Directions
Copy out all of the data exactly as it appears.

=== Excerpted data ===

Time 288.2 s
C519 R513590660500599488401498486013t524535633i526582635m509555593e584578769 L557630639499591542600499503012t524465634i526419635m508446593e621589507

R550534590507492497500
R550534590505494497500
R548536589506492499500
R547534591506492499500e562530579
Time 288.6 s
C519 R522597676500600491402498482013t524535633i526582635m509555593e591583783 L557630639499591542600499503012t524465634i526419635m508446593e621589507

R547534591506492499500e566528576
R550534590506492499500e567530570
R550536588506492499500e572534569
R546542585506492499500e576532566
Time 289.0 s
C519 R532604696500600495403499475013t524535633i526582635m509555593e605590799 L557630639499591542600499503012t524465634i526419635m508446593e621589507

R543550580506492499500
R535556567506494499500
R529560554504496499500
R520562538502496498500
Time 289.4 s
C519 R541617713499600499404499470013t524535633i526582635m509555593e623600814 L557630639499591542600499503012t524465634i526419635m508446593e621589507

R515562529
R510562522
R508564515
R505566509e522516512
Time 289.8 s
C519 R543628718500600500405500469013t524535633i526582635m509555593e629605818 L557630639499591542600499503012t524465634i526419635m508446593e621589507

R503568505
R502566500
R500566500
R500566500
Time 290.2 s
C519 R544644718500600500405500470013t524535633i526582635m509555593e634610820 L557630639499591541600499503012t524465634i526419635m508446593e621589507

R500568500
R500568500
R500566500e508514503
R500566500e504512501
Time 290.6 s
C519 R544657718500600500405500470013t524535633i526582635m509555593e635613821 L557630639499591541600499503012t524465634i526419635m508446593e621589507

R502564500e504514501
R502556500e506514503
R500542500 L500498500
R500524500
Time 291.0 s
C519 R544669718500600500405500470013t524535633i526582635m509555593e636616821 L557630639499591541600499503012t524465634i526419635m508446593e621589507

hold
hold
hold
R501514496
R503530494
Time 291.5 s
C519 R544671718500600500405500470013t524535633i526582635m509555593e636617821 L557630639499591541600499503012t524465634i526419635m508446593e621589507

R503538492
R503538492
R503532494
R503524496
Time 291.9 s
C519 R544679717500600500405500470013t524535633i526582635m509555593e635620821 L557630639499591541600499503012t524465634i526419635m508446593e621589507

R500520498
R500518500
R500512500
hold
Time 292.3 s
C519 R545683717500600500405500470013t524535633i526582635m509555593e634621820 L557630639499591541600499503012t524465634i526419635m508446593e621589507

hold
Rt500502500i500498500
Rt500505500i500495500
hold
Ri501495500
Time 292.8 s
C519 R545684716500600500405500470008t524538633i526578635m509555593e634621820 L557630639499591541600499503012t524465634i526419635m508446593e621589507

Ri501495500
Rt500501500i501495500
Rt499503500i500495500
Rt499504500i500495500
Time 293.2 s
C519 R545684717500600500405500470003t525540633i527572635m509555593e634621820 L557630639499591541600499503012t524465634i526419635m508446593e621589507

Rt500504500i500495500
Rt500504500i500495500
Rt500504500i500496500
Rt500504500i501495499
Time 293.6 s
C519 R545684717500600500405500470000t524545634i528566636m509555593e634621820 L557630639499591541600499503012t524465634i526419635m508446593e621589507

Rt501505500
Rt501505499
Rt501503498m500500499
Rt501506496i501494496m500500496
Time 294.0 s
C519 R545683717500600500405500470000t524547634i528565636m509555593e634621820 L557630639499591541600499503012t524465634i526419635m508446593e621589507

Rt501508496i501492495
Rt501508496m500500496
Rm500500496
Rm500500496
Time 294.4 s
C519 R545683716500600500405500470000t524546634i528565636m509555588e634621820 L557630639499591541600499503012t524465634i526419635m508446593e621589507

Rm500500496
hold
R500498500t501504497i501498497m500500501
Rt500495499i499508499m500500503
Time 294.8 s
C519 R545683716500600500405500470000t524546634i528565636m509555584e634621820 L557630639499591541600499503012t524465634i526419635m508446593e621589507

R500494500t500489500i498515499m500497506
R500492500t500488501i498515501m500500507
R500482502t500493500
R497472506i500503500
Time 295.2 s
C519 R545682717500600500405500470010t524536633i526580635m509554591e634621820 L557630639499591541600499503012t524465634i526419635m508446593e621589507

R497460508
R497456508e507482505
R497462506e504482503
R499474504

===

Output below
Time 288.2 s
C519 R513590660500599488401498486013t524535633i526582635m509555593e584578769 L557630639499591542600499503012t524465634i526419635m508446593e621589507

R550534590507492497500
R550534590505494497500
R548536589506492499500
R547534591506492499500e562530579
Time 288.6 s
C519 R522597676500600491402498482013t524535633i526582635m509555593e591583783 L557630639499591542600499503012t524465634i526419635m508446593e621589507

R547534591506492499500e566528576
R550534590506492499500e567530570
R550536588506492499500e572534569
R546542585506492499500e576532566
Time 289.0 s
C519 R532604696500600495403499475013t524535633i526582635m509555593e605590799 L557630639499591542600499503012t524465634i526419635m508446593e621589507

R543550580506492499500
R535556567506494499500
R529560554504496499500
R520562538502496498500
Time 289.4 s
C519 R541617713499600499404499470013t524535633i526582635m509555593e623600814 L557630639499591542600499503012t524465634i526419635m508446593e621589507

R515562529
R510562522
R508564515
R505566509e522516512
Time 289.8 s
C519 R543628718500600500405500469013t524535633i526582635m509555593e629605818 L557630639499591542600499503012t524465634i526419635m508446593e621589507

R503568505
R502566500
R500566500
R500566500
Time 290.2 s
C519 R544644718500600500405500470013t524535633i526582635m509555593e634610820 L557630639499591541600499503012t524465634i526419635m508446593e621589507

R500568500
R500568500
R500566500e508514503
R500566500e504512501
Time 290.6 s
C519 R544657718500600500405500470013t524535633i526582635m509555593e635613821 L557630639499591541600499503012t524465634i526419635m508446593e621589507

R502564500e504514501
R502556500e506514503
R500542500 L500498500
R500524500
Time 291.0 s
C519 R544669718500600500405500470013t524535633i526582635m509555593e636616821 L557630639499591541600499503012t524465634i526419635m508446593e621589507

hold
hold
hold
R501514496
R503530494
Time 291.5 s
C519 R544671718500600500405500470013t524535633i526582635m509555593e636617821 L557630639499591541600499503012t524465634i526419635m508446593e621589507

R503538492
R503538492
R503532494
R503524496
Time 291.9 s
C519 R544679717500600500405500470013t524535633i526582635m509555593e635620821 L557630639499591541600499503012t524465634i526419635m508446593e621589507

R500520498
R500518500
R500512500
hold
Time 292.3 s
C519 R545683717500600500405500470013t524535633i526582635m509555593e634621820 L557630639499591541600499503012t524465634i526419635m508446593e621589507

hold
Rt500502500i500498500
Rt500505500i500495500
hold
Ri501495500
Time 292.8 s
C519 R545684716500600500405500470008t524538633i526578635m509555593e634621820 L557630639499591541600499503012t524465634i526419635m508446593e621589507

Ri501495500
Rt500501500i501495500
Rt499503500i500495500
Rt499504500i500495500
Time 293.2 s
C519 R545684717500600500405500470003t525540633i527572635m509555593e634621820 L557630639499591541600499503012t524465634i526419635m508446593e621589507

Rt500504500i500495500
Rt500504500i500495500
Rt500504500i500496500
Rt500504500i501495499
Time 293.6 s
C519 R545684717500600500405500470000t524545634i528566636m509555593e634621820 L557630639499591541600499503012t524465634i526419635m508446593e621589507

Rt501505500
Rt501505499
Rt501503498m500500499
Rt501506496i501494496m500500496
Time 294.0 s
C519 R545683717500600500405500470000t524547634i528565636m509555593e634621820 L557630639499591541600499503012t524465634i526419635m508446593e621589507

Rt501508496i501492495
Rt501508496m500500496
Rm500500496
Rm500500496
Time 294.4 s
C519 R545683716500600500405500470000t524546634i528565636m509555588e634621820 L557630639499591541600499503012t524465634i526419635m508446593e621589507

Rm500500496
hold
R500498500t501504497i501498497m500500501
Rt500495499i499508499m500500503
Time 294.8 s
C519 R545683716500600500405500470000t524546634i528565636m509555584e634621820 L557630639499591541600499503012t524465634i526419635m508446593e621589507

R500494500t500489500i498515499m500497506
R500492500t500488501i498515501m500500507
R500482502t500493500
R497472506i500503500
Time 295.2 s
C519 R545682717500600500405500470010t524536633i526580635m509554591e634621820 L557630639499591541600499503012t524465634i526419635m508446593e621589507

R497460508
R497456508e507482505
R497462506e504482503
R499474504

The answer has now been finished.